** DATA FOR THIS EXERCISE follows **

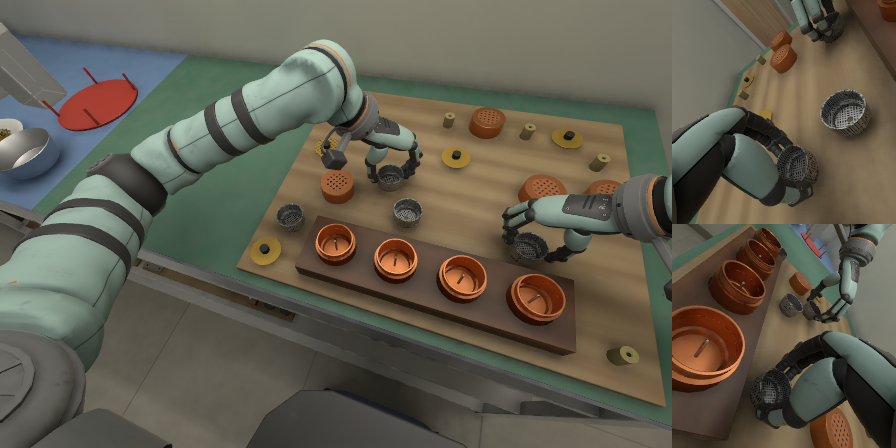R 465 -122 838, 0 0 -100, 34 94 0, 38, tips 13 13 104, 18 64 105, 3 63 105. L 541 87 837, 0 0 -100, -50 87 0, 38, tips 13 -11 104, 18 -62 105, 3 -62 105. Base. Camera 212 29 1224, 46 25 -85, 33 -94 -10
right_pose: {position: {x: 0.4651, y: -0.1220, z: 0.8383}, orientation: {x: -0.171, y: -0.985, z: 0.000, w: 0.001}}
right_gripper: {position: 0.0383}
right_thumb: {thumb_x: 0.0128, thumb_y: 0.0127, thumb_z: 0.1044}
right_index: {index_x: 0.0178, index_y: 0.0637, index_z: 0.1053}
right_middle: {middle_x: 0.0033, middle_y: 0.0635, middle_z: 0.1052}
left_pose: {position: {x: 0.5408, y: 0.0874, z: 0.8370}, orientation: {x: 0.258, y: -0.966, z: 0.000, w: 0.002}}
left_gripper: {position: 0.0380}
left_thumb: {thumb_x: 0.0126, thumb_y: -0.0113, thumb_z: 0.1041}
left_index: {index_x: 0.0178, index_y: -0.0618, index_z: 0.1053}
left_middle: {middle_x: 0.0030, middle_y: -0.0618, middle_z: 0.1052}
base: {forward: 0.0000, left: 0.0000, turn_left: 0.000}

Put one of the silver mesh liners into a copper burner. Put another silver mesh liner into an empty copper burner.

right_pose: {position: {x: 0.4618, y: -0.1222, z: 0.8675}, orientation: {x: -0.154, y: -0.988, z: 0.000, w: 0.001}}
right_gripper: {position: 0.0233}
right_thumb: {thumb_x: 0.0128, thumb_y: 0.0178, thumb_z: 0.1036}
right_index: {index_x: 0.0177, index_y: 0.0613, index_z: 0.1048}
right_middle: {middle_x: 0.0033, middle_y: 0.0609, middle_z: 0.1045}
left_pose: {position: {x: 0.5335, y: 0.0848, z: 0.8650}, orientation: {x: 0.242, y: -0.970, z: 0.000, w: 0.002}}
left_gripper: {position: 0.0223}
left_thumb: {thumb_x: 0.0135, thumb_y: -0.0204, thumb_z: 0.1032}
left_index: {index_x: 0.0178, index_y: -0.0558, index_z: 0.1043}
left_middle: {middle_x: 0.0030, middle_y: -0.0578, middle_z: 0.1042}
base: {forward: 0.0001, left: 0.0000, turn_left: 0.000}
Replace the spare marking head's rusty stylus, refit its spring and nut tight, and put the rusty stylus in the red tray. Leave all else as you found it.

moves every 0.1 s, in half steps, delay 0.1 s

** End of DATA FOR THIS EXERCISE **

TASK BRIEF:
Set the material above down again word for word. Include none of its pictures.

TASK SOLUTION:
R 465 -122 838, 0 0 -100, 34 94 0, 38, tips 13 13 104, 18 64 105, 3 63 105. L 541 87 837, 0 0 -100, -50 87 0, 38, tips 13 -11 104, 18 -62 105, 3 -62 105. Base. Camera 212 29 1224, 46 25 -85, 33 -94 -10
right_pose: {position: {x: 0.4651, y: -0.1220, z: 0.8383}, orientation: {x: -0.171, y: -0.985, z: 0.000, w: 0.001}}
right_gripper: {position: 0.0383}
right_thumb: {thumb_x: 0.0128, thumb_y: 0.0127, thumb_z: 0.1044}
right_index: {index_x: 0.0178, index_y: 0.0637, index_z: 0.1053}
right_middle: {middle_x: 0.0033, middle_y: 0.0635, middle_z: 0.1052}
left_pose: {position: {x: 0.5408, y: 0.0874, z: 0.8370}, orientation: {x: 0.258, y: -0.966, z: 0.000, w: 0.002}}
left_gripper: {position: 0.0380}
left_thumb: {thumb_x: 0.0126, thumb_y: -0.0113, thumb_z: 0.1041}
left_index: {index_x: 0.0178, index_y: -0.0618, index_z: 0.1053}
left_middle: {middle_x: 0.0030, middle_y: -0.0618, middle_z: 0.1052}
base: {forward: 0.0000, left: 0.0000, turn_left: 0.000}

Put one of the silver mesh liners into a copper burner. Put another silver mesh liner into an empty copper burner.

right_pose: {position: {x: 0.4618, y: -0.1222, z: 0.8675}, orientation: {x: -0.154, y: -0.988, z: 0.000, w: 0.001}}
right_gripper: {position: 0.0233}
right_thumb: {thumb_x: 0.0128, thumb_y: 0.0178, thumb_z: 0.1036}
right_index: {index_x: 0.0177, index_y: 0.0613, index_z: 0.1048}
right_middle: {middle_x: 0.0033, middle_y: 0.0609, middle_z: 0.1045}
left_pose: {position: {x: 0.5335, y: 0.0848, z: 0.8650}, orientation: {x: 0.242, y: -0.970, z: 0.000, w: 0.002}}
left_gripper: {position: 0.0223}
left_thumb: {thumb_x: 0.0135, thumb_y: -0.0204, thumb_z: 0.1032}
left_index: {index_x: 0.0178, index_y: -0.0558, index_z: 0.1043}
left_middle: {middle_x: 0.0030, middle_y: -0.0578, middle_z: 0.1042}
base: {forward: 0.0001, left: 0.0000, turn_left: 0.000}
Replace the spare marking head's rusty stylus, refit its spring and nut tight, and put the rusty stylus in the red tray. Leave all else as you found it.

moves every 0.1 s, in half steps, delay 0.1 s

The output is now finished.